By Jack Tomlin
I was lying in bed several days ago and I realized I had an earring. Of course, I do not mean realize in the sense that the earring’s existence had never occurred to me before, and now comes as a great shock. But, more that I do not ever question its existence. A small ball of metal next to my neck (it’s a little strange). In that way, it is a part of me that I accept. However, it’s not really a part of me. About 8 years ago, a very nice lady in a pharmacy stuck it in.
It got me thinking about how other people perceived the earring. What does it tell them about me? Does it give rise to certain expectations? By unconsciously keeping the earring in, I shape these perceptions. To take it out would be to change the way people see me (to a certain extent). I found myself struck by the urge to do just that though. Take it out and flick the damn thing down the drain.
This idea of individual change, and especially control over that change, got me thinking about how we grow, develop, evolve and how different types of change shapes us.
There are two types of change in our lives. Those changes that happen gradually with the passing of time and those brought about by action. Passive and active change. An example of active change would be the decision made to uproot and study in a new country, or it may also be to accompany a friend to a bar you’ve never been to before. Passive change would be the accumulation of knowledge one gains from studying abroad leading to a new perspective on the world, or an increased openness to trying new bars around your city.
I wonder if these are measurable. If one type is better, or more valuable than the other. As University students in continental Europe, especially at internationally-oriented Maastricht, active change is inevitable. Students have made the active decision to relocate, to take up a course of study, to take a further semester abroad – all with the knowledge it lasts only for the duration of the degree(s). After this, jobs, internships, old countries etc. take over consideration and we start again.

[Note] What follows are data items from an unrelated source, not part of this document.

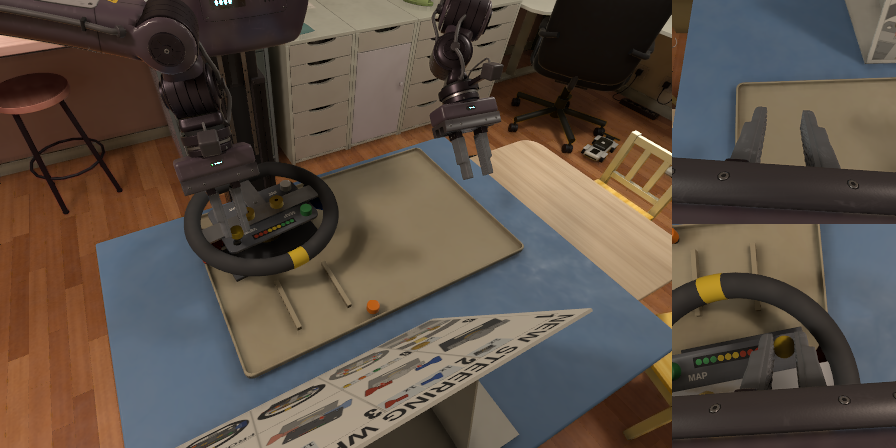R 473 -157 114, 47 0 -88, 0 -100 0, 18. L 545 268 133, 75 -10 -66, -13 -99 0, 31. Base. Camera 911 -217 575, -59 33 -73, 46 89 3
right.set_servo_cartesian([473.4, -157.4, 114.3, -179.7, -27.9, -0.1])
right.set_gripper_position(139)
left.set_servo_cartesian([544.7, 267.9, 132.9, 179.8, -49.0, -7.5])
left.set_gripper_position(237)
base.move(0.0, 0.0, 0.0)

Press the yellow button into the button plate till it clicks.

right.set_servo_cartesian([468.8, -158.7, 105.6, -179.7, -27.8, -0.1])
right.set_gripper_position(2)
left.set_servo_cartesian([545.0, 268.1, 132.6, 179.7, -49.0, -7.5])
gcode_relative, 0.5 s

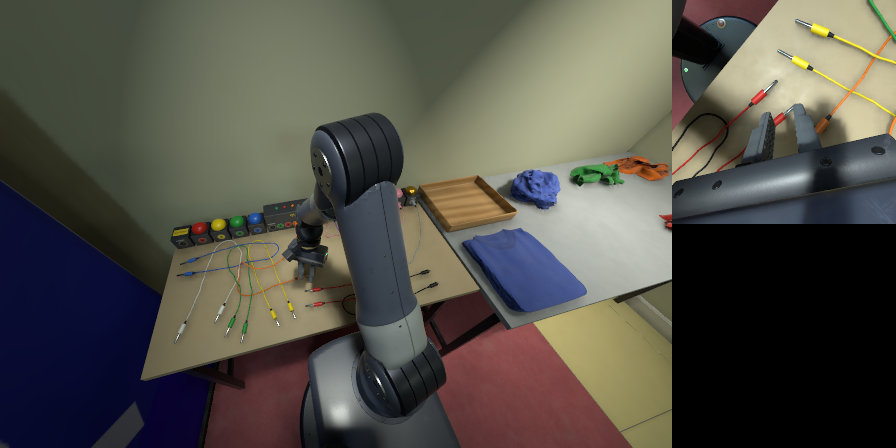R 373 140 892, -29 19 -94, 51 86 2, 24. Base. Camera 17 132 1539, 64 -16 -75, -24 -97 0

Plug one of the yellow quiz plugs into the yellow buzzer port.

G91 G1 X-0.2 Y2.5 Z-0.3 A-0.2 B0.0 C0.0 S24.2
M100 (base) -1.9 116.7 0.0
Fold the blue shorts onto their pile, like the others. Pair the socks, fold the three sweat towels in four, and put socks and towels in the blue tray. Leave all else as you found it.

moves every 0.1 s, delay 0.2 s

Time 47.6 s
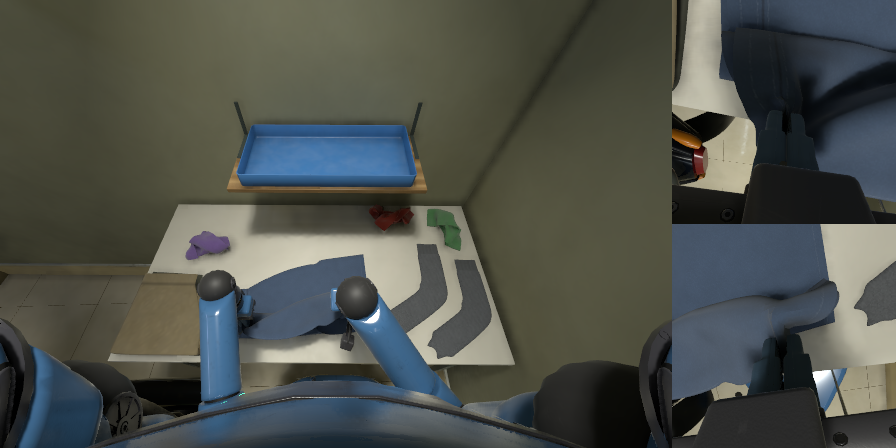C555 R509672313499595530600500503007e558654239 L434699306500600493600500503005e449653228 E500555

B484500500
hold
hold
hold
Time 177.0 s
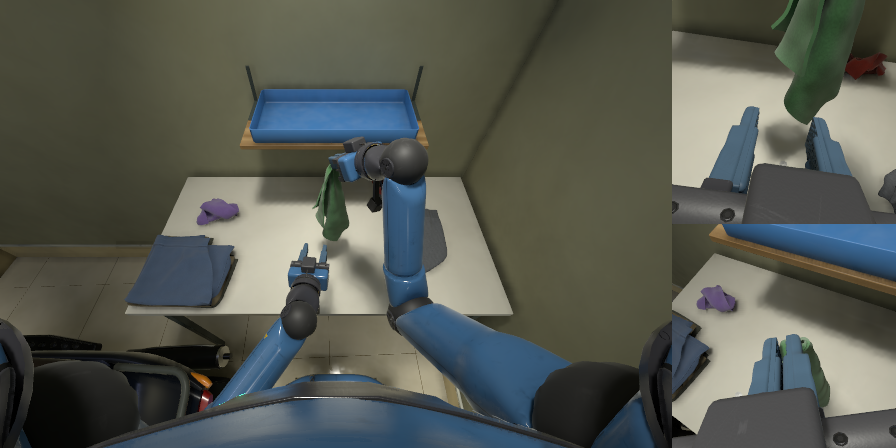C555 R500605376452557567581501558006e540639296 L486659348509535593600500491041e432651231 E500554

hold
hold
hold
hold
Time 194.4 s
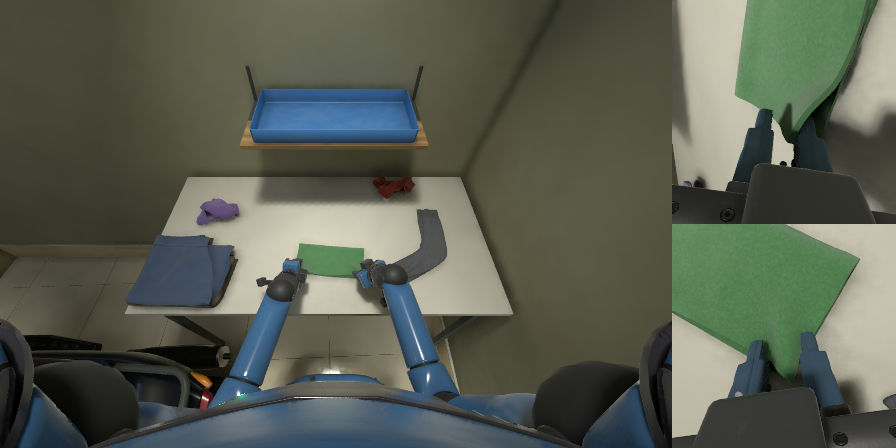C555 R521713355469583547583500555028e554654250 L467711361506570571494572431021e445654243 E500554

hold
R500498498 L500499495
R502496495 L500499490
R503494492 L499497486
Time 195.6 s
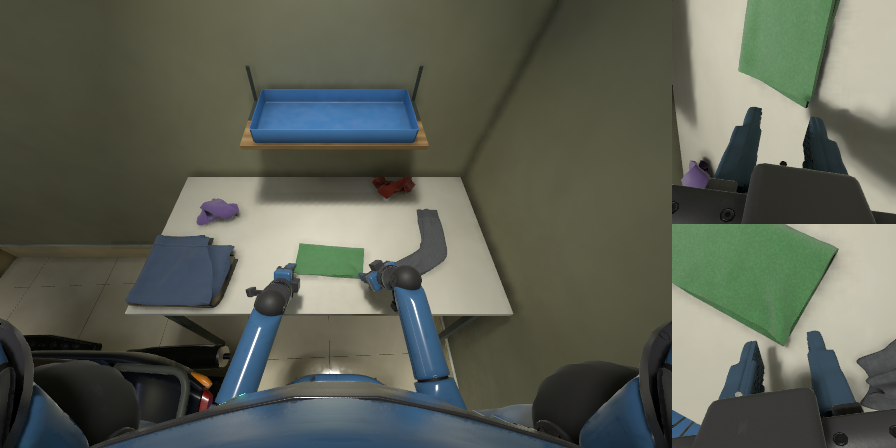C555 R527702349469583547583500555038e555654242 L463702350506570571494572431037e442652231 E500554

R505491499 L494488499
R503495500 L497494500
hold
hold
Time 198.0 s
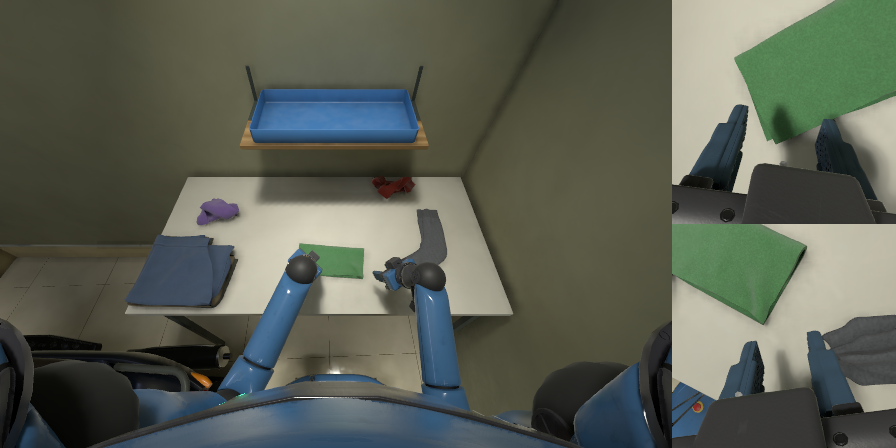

It is exciting and challenging. But on the other hand leaves one longing for some stability. Active change following years of passive change can help us to see the world differently, meet new people, but it can also be tiring and uncertain. To start life again, break ties and question and doubt decisions made.
Periods of passive change following active change can bring deeper relationships, greater focus, a sense of belonging and identity. Which is great. But it can leave little space for reflection and fewer points of comparison when thinking about how you want to live your life, the person you want to be, or the people you want to be with.
Belonging to the group mentioned above, active change has, and will be, a big part of my life for some time yet. And for some of the reasons listed, that’s good and bad. It’s a balance. A balance within itself, but also with passive change. For me at least, life cannot be just constant active change, or constant passive change. I am neither the world-traveller, nor the life-long city socialite.
Break ties – to form new ones. Maybe there is less time to reflect – but more to reflect upon. Gain new perspectives on the world – to apply to your old life. Keep the earring in – to balance all the change.